Unsustainable: An Honest Assessment of Massachusetts’ Healthcare Performance
By Barbra G. Rabson
Last month, the Commonwealth Fund published its annual scorecard on state health performance and gave Massachusetts the top overall ranking. The ranking was based on several metrics collected in 2019, 2020 and 2021 covering seven categories ― Reproductive and Women’s Health, Access and Affordability, Prevention and Treatment, Healthy Lives, Racial and Ethnic Health Equity, Income Disparity, and Avoidable Hospital Use and Cost. Massachusetts ranks highly in six out of seven categories (and #1 in five of them). This is good news. However, in the seventh category, Avoidable Hospital Use and Cost, Massachusetts ranks 44th out of 51 (District of Columbia is included in the rankings). We had our worst performance on these three metrics in this category:
Primary care spending as share of total healthcare spending for Medicare beneficiaries ― Massachusetts spends a shockingly low 4.7% of total healthcare cost on primary care for Medicare beneficiaries, compared to 5.5% nationwide. We rank 46th on this measure. (This result actually worsened since 2018 when the percent of primary care spend was 5.4%, and the MHQP/CHIA Primary Care Dashboard shows this declining further to 4.6% in 2021.)

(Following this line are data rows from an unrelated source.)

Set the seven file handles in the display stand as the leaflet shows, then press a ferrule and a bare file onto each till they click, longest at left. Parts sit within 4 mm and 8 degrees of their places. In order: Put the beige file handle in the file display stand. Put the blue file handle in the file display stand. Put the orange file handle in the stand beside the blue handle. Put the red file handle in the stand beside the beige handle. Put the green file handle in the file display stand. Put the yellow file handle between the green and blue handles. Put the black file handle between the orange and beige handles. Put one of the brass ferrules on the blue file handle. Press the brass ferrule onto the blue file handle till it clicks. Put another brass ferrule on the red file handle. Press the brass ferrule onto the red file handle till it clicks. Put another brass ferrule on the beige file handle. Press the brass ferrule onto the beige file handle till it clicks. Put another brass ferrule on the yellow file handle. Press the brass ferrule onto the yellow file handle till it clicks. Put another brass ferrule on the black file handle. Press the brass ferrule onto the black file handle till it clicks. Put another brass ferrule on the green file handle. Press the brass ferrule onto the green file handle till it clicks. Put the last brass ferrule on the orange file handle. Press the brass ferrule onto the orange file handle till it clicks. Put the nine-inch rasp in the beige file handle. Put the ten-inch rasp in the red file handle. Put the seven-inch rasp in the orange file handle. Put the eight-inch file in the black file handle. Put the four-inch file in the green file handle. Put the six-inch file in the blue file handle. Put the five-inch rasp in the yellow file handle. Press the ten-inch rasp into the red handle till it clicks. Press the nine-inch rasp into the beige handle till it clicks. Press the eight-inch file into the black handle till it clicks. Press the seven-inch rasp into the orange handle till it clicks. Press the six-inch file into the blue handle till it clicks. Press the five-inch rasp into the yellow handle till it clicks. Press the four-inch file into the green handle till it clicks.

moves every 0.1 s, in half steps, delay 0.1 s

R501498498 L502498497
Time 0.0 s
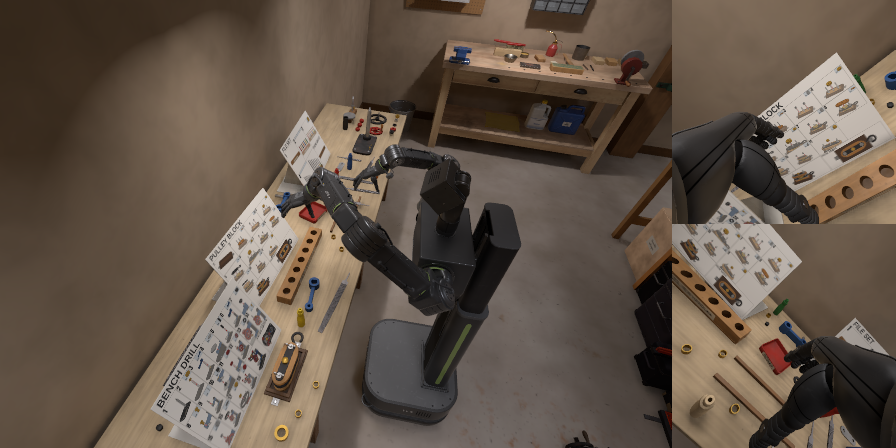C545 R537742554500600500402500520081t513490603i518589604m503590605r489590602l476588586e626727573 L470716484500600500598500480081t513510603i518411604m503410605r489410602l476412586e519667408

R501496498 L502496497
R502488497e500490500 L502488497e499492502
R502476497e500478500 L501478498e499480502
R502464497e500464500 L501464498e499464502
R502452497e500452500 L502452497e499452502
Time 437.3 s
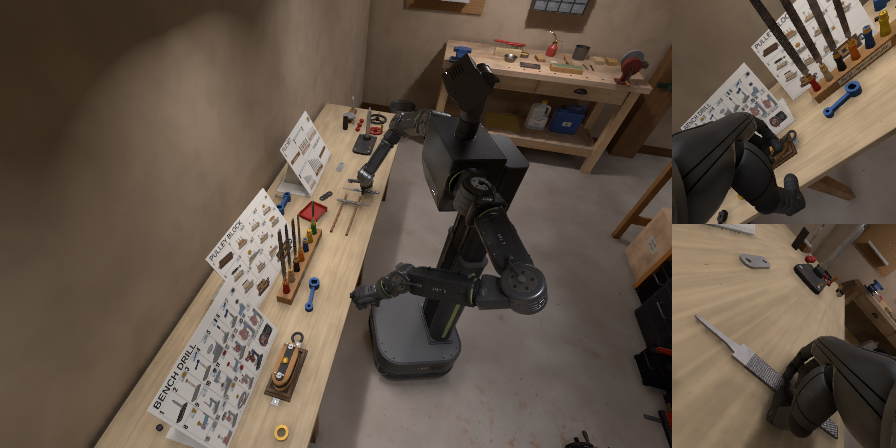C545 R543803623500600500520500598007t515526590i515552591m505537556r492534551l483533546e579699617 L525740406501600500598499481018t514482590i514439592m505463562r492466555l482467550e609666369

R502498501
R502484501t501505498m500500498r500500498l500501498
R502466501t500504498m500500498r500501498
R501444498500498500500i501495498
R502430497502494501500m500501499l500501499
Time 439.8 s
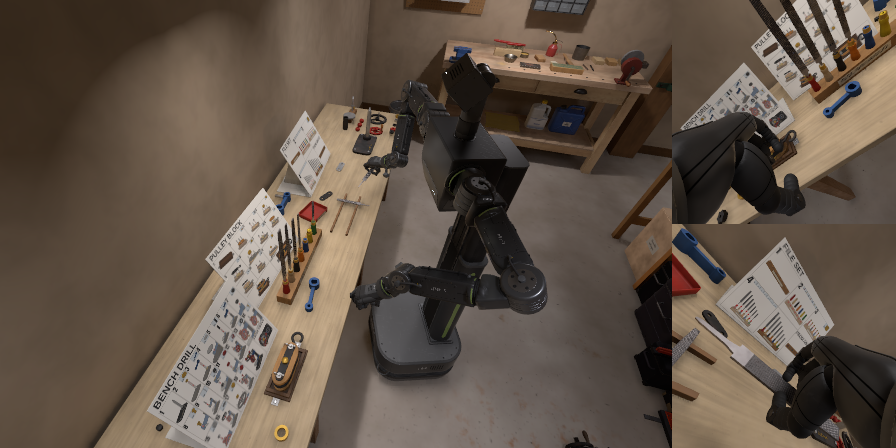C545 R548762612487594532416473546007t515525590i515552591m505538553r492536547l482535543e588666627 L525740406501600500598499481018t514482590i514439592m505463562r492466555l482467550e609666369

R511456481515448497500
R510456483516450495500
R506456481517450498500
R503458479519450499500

Preventable hospitalizations for Medicare beneficiaries ― In Massachusetts, 36 per 1,000 Medicare beneficiaries were hospitalized for preventable conditions, compared to 29 nationwide. These are inpatient stays for treating ambulatory care-sensitive conditions (ACSCs) that evidence suggests may be avoidable, in part, through timely and quality primary and preventive care. We rank 47th on this measure.
Hospital 30-day readmission rate for Medicare beneficiaries ― 42 per 1,000 Medicare beneficiaries are readmitted to the hospital within 30 days in Massachusetts, compared to a nationwide average of 33. We rank 50th on this measure.

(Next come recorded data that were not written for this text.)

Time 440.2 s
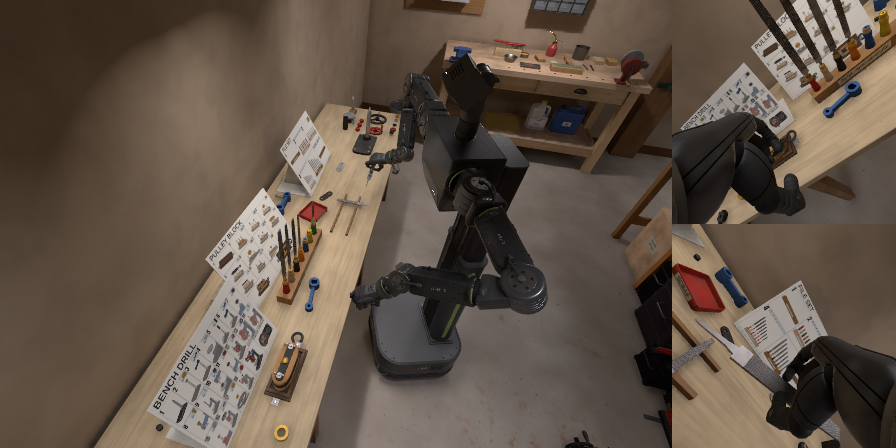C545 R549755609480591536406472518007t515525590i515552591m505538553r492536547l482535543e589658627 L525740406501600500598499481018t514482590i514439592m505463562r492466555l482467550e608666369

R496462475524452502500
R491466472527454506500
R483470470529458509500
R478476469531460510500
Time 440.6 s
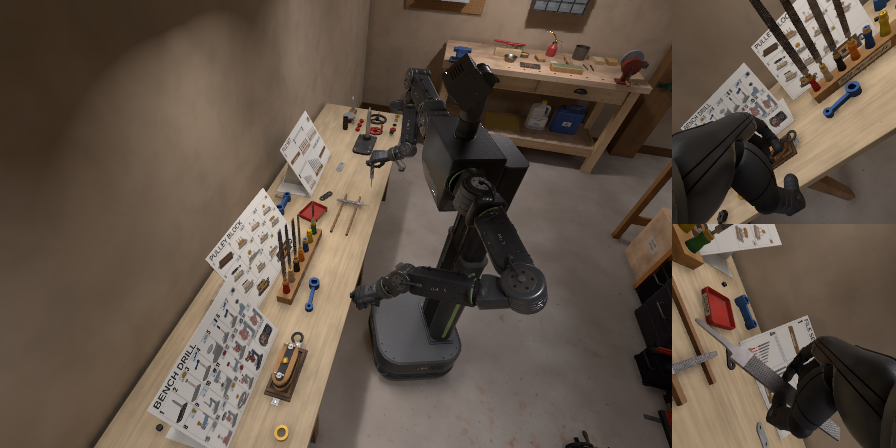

OK, so let’s think about this. Our worst performing measures point to a failure to prevent hospitalizations and hospital readmissions and inadequate financial support of our primary care system; and yet, we are the top ranking state in the country? What’s wrong with this picture? This is clearly not sustainable.
Our hospital-centric healthcare funding and culture threatens to undermine what the National Academies of Sciences, Engineering, and Medicine calls “the only part of the health care system that results in longer lives and more equity” ― primary care.
I recently wrote about growing concerns of the developing crisis in our primary care system. The Boston Globe has echoed these worries, reporting that “For old-school pediatricians, a way of life is under threat,” that “Primary care is on life support,” and that “Months-long waits accessing care leave patients sicker and in anguish.”
The warning signs are all around us. According to the MHQP/CHIA Primary Care Dashboard:
- Total healthcare spending dedicated to primary care for all age groups in Massachusetts declined from 7.6% in 2019 to 7.1% in 2020.
- The percentage of Massachusetts physicians who are primary care physicians (PCPs) is less than 30% and declining.
- Over 30% of PCPs are aged 60 and over and that percentage is increasing.
- Less than a quarter of Massachusetts medical school graduates are going into primary care.
Too many Bay State residents have healthcare experiences that are frustrating at best and dangerous at worst, and many are not even accessing the system when they need it due to skyrocketing costs. In a 2021 survey commissioned by the state’s Health Policy Commission, 46% of Massachusetts adults said they delayed or skipped care due to cost, and three in four residents were worried about being able to afford healthcare in the future. Moreover, in CHIA’s 2021 Massachusetts Health Insurance Survey, 41% of residents reported that they or a family member had healthcare affordability issues in the past 12 months and nearly one-third (31%) of residents reported having an unmet healthcare need in their family due to cost in the past 12 months (these numbers are even higher for residents of color.)
How long can we expect our primary care system to continue to perform well under these conditions? The disproportionate amount of Massachusetts healthcare dollars going to hospitals at the expense of primary care (and other preventive services such as behavioral health) creates a very unhealthy trajectory that will drag down our total healthcare system performance. It’s just not sustainable and it is time we prioritize primary care and prevention and keeping people well. We need to pass legislation that will support primary care and incentivize an adequate pipeline of new primary care clinicians.
The point was recently driven home for me by a primary care physician colleague who wrote: “I now tell specialists and the ED that the most dangerous words they can put in a note are ‘follow-up with PCP.’ The risk in the past was the PCP would never see [the patient], the risk now is that the PCP doesn’t even exist.”
Think about the impact this will have on preventable hospitalizations and hospital readmissions. We all need to care about this.